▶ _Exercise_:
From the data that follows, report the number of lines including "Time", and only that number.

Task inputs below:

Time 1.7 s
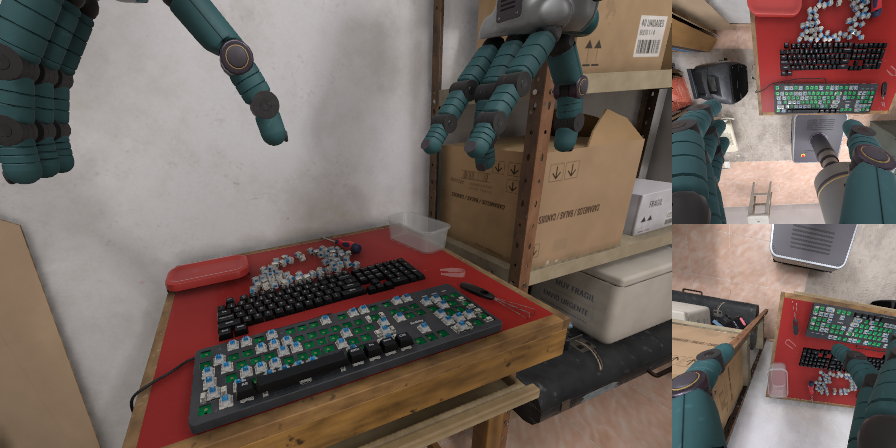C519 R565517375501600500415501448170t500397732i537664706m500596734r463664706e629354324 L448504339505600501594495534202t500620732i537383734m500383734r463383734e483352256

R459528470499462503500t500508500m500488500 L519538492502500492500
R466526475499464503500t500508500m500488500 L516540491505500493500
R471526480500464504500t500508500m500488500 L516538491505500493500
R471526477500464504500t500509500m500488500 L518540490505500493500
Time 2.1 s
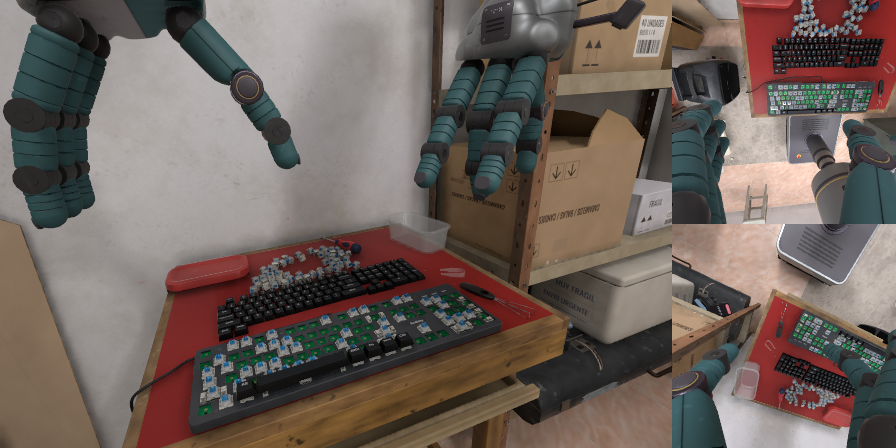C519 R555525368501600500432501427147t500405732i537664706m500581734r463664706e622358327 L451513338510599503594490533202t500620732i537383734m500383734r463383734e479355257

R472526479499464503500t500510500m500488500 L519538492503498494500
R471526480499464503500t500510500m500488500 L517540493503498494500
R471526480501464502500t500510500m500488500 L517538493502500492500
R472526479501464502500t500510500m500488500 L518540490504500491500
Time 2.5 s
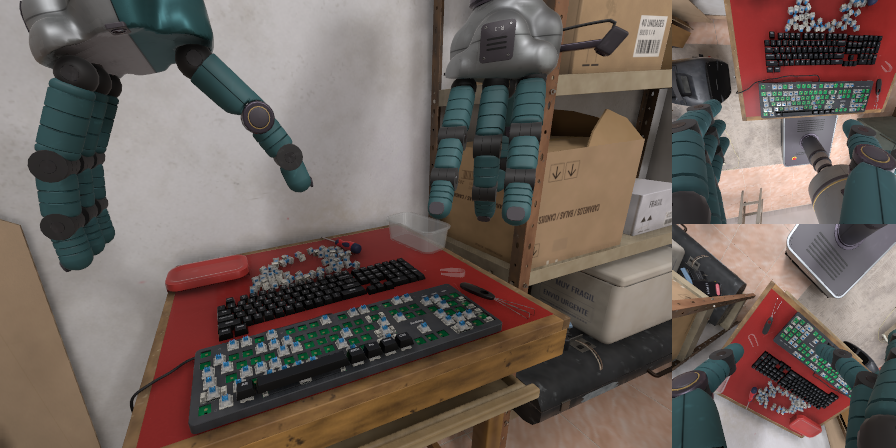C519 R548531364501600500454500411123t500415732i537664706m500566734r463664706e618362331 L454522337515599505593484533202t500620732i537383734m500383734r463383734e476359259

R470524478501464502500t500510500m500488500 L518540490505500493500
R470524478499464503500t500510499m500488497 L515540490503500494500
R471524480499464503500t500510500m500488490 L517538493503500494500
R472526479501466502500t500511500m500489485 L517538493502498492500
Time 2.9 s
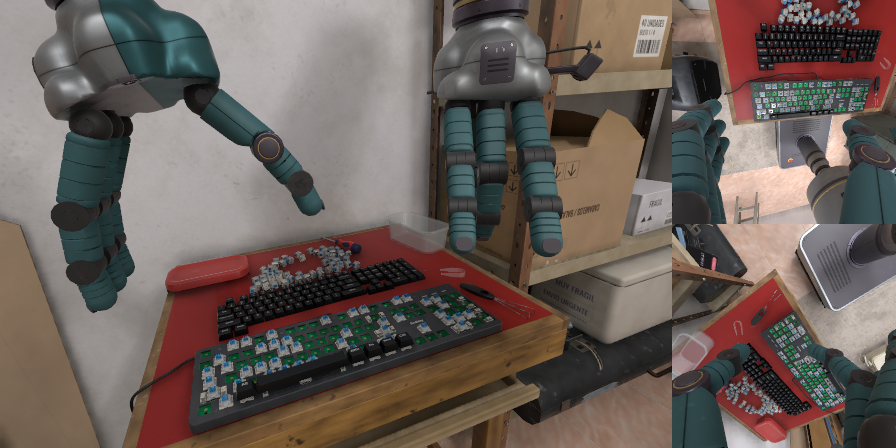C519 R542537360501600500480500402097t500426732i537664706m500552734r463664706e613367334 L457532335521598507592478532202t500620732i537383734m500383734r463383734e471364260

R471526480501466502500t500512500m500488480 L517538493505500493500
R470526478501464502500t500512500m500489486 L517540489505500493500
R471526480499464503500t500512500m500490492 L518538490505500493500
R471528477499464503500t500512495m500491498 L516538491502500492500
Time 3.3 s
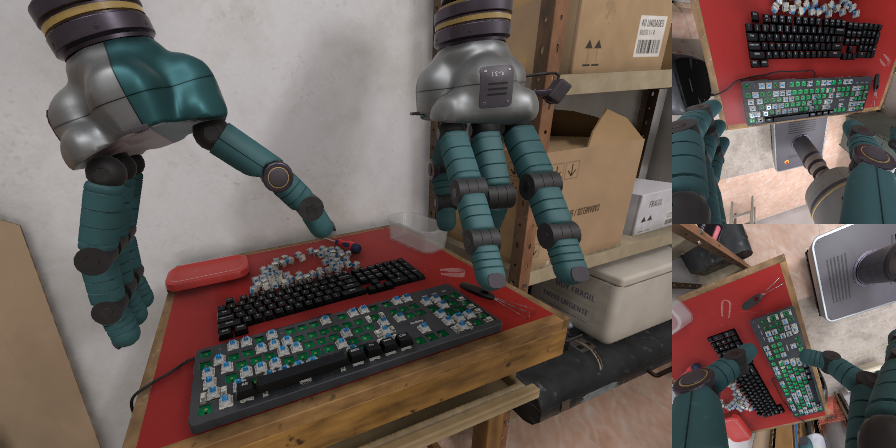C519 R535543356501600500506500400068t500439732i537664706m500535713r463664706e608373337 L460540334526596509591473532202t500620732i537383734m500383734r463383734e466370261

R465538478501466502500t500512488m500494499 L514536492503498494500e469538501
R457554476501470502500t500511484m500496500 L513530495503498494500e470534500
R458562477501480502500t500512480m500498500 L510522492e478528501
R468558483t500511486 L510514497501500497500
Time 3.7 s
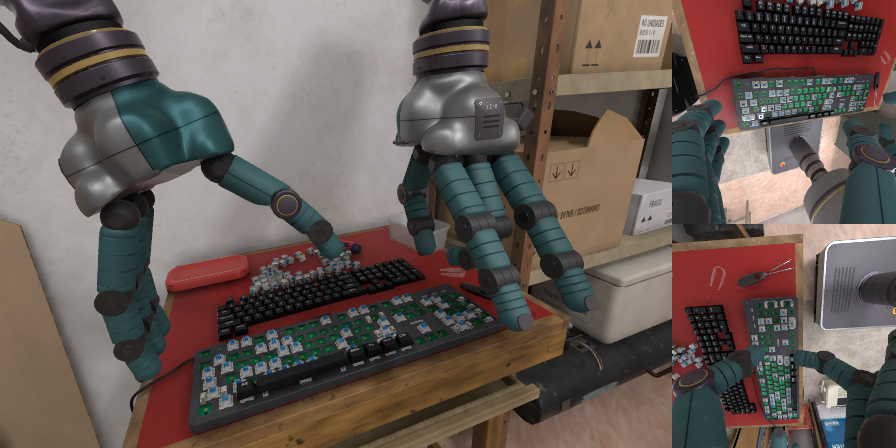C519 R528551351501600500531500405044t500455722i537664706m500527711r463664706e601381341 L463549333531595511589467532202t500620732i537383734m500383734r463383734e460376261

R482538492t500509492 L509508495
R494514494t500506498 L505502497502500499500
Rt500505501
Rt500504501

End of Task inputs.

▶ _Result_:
6